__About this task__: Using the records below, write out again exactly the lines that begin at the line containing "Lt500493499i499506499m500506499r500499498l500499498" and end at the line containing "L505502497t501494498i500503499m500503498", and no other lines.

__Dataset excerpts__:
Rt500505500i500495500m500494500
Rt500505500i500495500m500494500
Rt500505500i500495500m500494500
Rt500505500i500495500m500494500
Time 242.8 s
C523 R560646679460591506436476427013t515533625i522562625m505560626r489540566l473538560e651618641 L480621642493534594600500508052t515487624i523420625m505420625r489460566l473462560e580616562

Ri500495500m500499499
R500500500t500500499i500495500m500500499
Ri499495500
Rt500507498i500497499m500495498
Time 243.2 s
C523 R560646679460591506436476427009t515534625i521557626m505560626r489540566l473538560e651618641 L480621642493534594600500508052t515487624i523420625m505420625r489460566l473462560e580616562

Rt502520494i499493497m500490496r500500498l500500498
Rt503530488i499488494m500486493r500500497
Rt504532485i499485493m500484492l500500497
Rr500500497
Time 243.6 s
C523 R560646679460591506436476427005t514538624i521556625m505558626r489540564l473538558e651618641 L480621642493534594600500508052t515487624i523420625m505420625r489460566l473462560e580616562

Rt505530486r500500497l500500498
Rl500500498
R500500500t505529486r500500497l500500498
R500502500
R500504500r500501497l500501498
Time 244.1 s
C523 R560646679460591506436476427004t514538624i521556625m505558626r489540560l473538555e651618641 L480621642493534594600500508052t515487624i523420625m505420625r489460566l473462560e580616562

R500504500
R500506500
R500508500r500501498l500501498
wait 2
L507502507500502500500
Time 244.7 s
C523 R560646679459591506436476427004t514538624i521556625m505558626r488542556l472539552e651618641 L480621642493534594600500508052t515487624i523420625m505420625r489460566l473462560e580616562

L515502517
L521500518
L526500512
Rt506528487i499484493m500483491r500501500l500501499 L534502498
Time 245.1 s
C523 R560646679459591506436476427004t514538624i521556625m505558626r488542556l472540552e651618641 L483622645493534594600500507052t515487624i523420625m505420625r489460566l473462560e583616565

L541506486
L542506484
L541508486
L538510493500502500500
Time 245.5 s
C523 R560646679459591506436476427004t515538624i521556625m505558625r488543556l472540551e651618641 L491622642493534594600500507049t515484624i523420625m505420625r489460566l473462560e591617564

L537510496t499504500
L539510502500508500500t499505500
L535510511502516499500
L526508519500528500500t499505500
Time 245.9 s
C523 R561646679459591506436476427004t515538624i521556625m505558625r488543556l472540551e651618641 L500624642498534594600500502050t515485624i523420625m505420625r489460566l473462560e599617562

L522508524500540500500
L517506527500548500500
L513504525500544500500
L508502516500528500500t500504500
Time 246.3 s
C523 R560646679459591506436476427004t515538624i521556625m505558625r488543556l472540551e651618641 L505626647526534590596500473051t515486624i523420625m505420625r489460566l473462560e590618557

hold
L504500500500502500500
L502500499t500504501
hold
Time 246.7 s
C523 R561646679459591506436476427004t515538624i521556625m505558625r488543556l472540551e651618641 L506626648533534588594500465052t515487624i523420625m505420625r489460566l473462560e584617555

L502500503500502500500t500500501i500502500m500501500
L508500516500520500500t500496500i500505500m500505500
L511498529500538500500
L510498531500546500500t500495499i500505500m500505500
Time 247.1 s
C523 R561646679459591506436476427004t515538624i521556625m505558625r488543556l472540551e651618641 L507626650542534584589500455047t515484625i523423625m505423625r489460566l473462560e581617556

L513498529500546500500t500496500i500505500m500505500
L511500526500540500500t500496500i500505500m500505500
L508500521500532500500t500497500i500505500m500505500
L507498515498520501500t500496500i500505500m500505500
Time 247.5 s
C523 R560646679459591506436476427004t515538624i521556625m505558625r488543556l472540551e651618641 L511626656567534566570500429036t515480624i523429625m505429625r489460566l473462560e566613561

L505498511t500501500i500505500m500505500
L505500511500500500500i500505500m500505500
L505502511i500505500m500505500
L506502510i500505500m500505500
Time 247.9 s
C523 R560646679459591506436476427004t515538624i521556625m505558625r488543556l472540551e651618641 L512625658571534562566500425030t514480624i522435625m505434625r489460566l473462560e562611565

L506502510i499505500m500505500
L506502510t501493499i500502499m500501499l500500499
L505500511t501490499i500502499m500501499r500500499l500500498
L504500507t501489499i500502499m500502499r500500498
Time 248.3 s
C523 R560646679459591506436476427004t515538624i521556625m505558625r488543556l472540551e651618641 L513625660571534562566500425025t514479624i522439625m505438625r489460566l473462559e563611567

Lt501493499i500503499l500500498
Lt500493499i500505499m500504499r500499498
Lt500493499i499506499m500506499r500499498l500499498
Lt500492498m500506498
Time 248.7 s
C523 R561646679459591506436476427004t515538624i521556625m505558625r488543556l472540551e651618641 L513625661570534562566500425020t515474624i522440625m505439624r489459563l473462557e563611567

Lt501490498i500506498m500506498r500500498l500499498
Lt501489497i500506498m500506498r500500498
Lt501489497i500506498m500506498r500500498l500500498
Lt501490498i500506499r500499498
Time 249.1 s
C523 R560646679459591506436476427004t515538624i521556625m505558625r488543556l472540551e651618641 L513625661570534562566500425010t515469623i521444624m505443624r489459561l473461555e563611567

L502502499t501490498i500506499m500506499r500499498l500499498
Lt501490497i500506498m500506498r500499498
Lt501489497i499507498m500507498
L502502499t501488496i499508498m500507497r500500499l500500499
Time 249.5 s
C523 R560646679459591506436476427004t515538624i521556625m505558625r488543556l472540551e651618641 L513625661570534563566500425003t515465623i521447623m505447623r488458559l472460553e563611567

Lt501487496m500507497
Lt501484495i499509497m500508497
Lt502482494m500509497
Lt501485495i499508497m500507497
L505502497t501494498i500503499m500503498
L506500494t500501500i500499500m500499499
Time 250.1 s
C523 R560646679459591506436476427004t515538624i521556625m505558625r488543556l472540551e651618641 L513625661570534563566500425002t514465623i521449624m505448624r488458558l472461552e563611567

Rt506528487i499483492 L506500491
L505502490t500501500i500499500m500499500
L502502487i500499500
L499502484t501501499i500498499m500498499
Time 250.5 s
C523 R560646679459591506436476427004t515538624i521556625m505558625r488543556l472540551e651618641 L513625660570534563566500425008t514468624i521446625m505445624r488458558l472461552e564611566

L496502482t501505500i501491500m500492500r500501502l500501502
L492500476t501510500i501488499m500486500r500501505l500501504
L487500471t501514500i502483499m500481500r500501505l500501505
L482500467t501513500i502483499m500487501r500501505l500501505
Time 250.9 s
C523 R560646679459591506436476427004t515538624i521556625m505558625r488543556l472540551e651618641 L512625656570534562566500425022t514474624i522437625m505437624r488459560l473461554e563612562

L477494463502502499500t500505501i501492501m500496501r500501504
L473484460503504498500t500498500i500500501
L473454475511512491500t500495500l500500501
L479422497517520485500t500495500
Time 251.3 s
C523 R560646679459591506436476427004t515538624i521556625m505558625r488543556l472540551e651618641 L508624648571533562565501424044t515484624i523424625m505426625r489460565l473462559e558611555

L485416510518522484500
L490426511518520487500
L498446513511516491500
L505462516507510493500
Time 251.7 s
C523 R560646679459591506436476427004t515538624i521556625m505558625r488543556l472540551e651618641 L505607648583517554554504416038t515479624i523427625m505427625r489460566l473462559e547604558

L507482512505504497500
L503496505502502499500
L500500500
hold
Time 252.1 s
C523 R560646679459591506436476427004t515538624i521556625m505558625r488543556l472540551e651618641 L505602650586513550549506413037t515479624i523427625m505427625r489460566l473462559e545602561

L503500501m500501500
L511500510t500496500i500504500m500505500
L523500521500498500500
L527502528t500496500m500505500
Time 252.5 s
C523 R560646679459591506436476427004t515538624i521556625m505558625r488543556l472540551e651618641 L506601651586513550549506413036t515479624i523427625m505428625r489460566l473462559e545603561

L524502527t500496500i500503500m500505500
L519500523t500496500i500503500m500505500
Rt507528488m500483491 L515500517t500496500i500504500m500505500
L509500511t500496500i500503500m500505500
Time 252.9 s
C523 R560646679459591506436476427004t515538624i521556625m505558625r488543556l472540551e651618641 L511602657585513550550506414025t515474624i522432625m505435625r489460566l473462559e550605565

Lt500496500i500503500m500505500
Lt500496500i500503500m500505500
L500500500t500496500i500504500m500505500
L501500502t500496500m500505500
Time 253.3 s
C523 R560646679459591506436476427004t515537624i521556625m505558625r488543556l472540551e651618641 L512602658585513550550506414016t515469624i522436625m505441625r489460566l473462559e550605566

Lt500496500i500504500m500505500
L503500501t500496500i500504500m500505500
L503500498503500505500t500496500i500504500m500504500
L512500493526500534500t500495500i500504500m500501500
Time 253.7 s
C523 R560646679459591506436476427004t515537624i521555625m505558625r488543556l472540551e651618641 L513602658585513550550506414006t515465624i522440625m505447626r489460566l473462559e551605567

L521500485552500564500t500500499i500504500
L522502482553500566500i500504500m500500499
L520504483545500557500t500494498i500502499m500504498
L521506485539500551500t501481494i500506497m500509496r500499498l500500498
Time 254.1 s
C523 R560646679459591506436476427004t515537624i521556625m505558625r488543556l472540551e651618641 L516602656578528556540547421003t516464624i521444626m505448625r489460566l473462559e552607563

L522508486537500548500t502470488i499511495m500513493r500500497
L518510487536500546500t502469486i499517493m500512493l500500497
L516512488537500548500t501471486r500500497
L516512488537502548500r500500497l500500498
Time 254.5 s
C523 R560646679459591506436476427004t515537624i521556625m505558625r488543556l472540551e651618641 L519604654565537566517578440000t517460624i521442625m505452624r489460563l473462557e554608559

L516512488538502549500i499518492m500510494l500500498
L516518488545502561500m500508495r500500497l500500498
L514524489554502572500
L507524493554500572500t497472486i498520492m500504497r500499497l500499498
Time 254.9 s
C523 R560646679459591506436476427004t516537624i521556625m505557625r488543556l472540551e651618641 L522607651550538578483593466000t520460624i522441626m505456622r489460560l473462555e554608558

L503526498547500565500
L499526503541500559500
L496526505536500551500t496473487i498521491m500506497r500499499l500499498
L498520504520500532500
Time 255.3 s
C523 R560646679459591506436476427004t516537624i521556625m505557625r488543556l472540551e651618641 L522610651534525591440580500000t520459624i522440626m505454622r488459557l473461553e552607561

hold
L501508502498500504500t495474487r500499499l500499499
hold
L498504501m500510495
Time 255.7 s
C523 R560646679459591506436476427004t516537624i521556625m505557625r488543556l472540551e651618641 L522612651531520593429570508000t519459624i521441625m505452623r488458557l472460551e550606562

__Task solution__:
Lt500493499i499506499m500506499r500499498l500499498
Lt500492498m500506498
Time 248.7 s
C523 R561646679459591506436476427004t515538624i521556625m505558625r488543556l472540551e651618641 L513625661570534562566500425020t515474624i522440625m505439624r489459563l473462557e563611567

Lt501490498i500506498m500506498r500500498l500499498
Lt501489497i500506498m500506498r500500498
Lt501489497i500506498m500506498r500500498l500500498
Lt501490498i500506499r500499498
Time 249.1 s
C523 R560646679459591506436476427004t515538624i521556625m505558625r488543556l472540551e651618641 L513625661570534562566500425010t515469623i521444624m505443624r489459561l473461555e563611567

L502502499t501490498i500506499m500506499r500499498l500499498
Lt501490497i500506498m500506498r500499498
Lt501489497i499507498m500507498
L502502499t501488496i499508498m500507497r500500499l500500499
Time 249.5 s
C523 R560646679459591506436476427004t515538624i521556625m505558625r488543556l472540551e651618641 L513625661570534563566500425003t515465623i521447623m505447623r488458559l472460553e563611567

Lt501487496m500507497
Lt501484495i499509497m500508497
Lt502482494m500509497
Lt501485495i499508497m500507497
L505502497t501494498i500503499m500503498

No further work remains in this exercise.